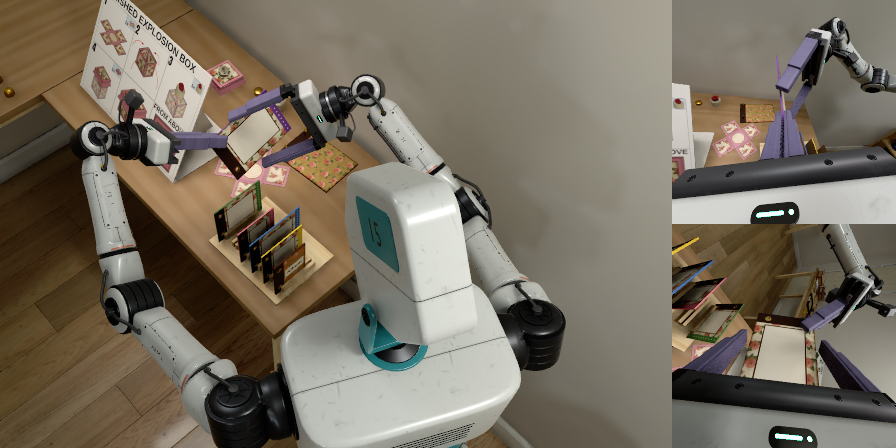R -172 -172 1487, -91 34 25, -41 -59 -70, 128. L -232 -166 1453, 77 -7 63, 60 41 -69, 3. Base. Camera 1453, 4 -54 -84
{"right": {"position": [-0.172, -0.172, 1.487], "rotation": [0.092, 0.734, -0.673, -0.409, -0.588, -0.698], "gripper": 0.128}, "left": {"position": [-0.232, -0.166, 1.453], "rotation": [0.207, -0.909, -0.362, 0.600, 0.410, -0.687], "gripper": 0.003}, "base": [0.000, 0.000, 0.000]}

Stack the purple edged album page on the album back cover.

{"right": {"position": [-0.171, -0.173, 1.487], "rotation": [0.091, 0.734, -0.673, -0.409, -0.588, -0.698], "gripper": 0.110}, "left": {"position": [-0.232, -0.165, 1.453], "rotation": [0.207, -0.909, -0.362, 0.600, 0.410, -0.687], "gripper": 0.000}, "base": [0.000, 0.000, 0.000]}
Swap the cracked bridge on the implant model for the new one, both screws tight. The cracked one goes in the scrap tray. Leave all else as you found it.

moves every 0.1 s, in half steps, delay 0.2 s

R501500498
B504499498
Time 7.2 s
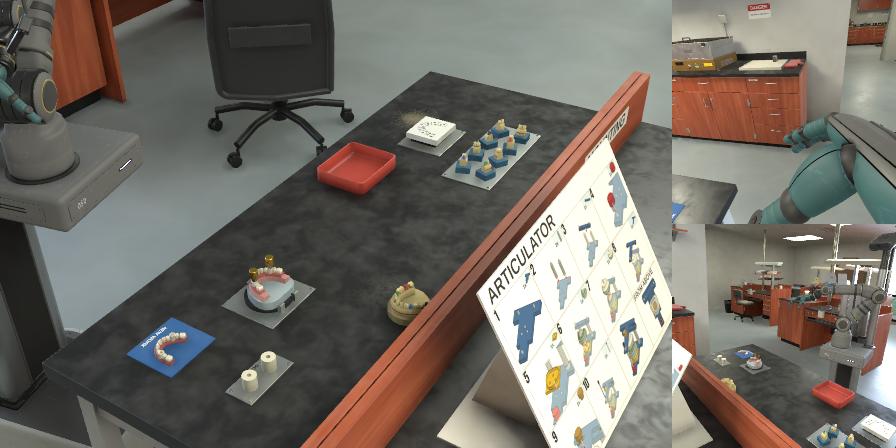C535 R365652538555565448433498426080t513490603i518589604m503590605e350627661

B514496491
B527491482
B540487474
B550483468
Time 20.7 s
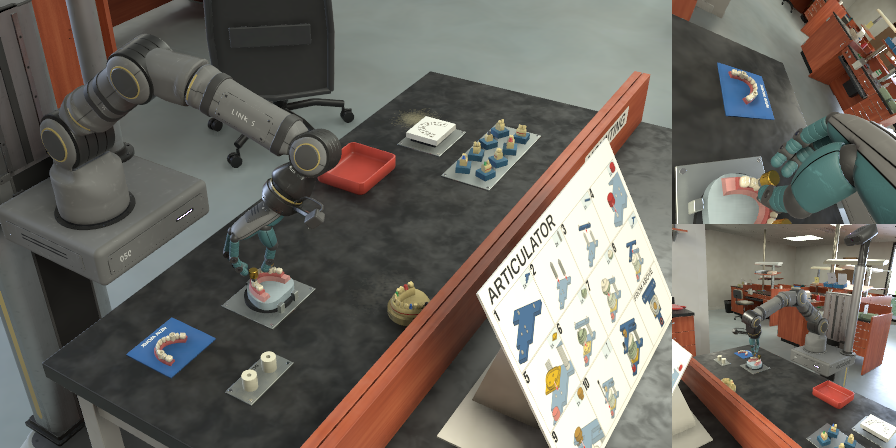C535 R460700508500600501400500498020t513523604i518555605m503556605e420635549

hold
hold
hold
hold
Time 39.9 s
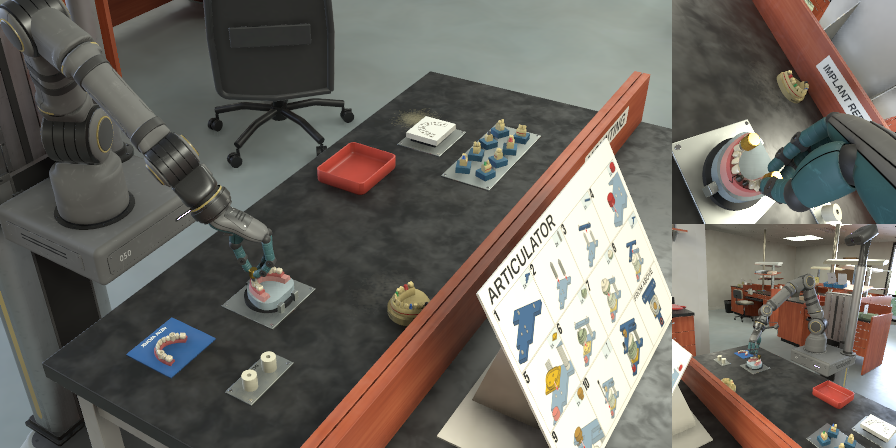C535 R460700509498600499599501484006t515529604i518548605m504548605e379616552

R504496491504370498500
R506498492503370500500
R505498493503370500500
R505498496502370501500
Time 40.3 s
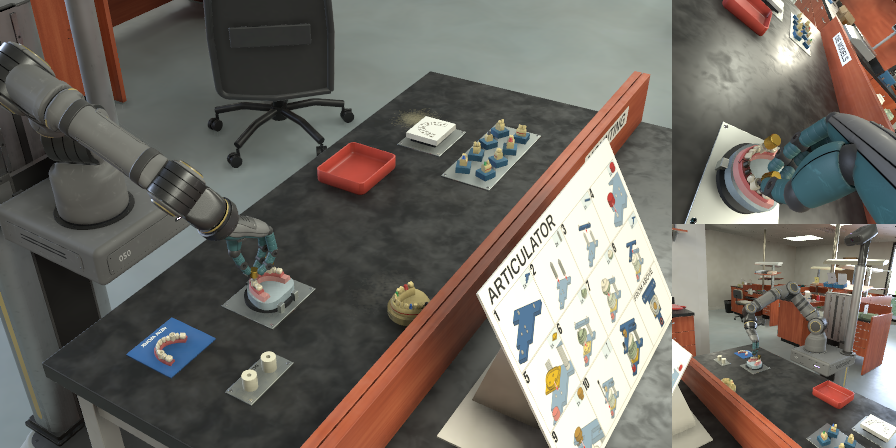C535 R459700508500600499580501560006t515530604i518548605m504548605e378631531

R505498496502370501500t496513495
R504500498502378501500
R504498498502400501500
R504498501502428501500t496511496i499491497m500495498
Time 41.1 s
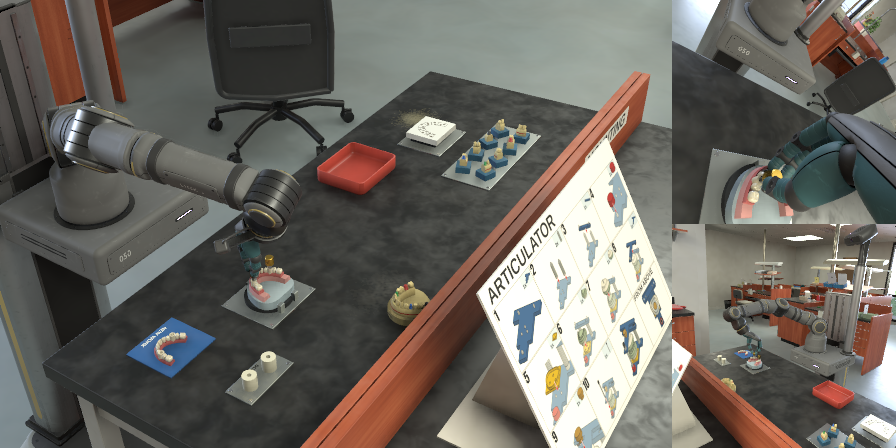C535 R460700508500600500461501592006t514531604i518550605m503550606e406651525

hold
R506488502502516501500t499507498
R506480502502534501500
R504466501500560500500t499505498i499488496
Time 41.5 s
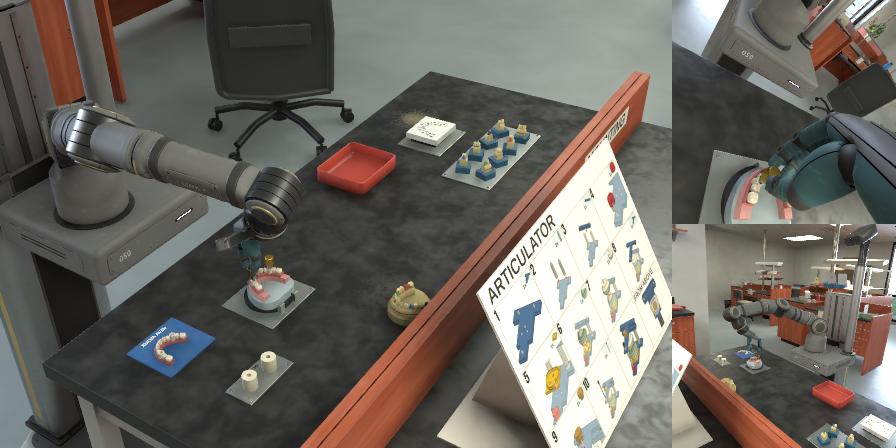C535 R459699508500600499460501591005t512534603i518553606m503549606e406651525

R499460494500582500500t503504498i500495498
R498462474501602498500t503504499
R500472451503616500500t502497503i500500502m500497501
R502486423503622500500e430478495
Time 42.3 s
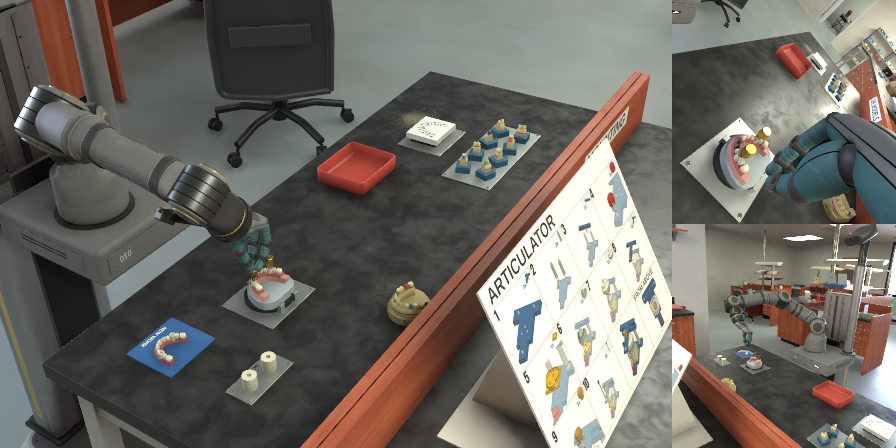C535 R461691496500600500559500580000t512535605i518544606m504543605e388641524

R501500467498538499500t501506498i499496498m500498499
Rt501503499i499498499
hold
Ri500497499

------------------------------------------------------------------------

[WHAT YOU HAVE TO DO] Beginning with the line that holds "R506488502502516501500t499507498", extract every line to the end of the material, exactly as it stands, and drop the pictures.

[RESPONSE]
R506488502502516501500t499507498
R506480502502534501500
R504466501500560500500t499505498i499488496
Time 41.5 s
C535 R459699508500600499460501591005t512534603i518553606m503549606e406651525

R499460494500582500500t503504498i500495498
R498462474501602498500t503504499
R500472451503616500500t502497503i500500502m500497501
R502486423503622500500e430478495
Time 42.3 s
C535 R461691496500600500559500580000t512535605i518544606m504543605e388641524

R501500467498538499500t501506498i499496498m500498499
Rt501503499i499498499
hold
Ri500497499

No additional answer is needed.